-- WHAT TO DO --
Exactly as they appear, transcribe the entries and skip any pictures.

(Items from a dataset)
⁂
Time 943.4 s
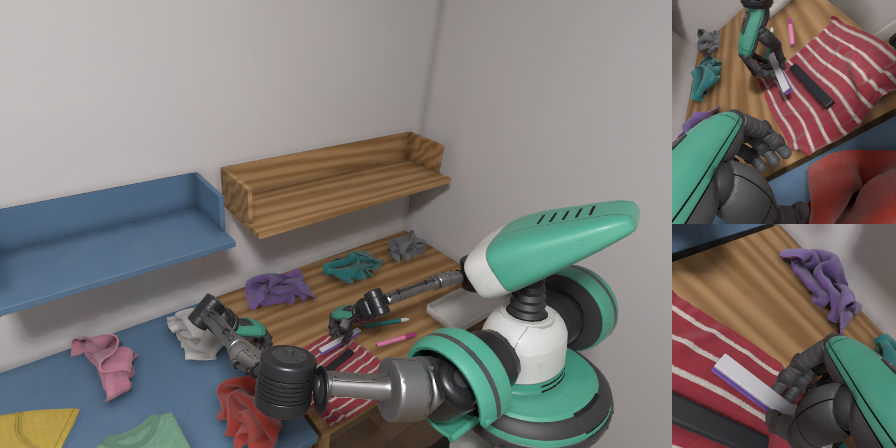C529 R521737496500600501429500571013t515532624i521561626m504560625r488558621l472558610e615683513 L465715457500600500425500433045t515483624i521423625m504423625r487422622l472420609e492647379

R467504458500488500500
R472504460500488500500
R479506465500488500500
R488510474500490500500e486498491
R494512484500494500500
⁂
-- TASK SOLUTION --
Time 943.4 s
C529 R521737496500600501429500571013t515532624i521561626m504560625r488558621l472558610e615683513 L465715457500600500425500433045t515483624i521423625m504423625r487422622l472420609e492647379

R467504458500488500500
R472504460500488500500
R479506465500488500500
R488510474500490500500e486498491
R494512484500494500500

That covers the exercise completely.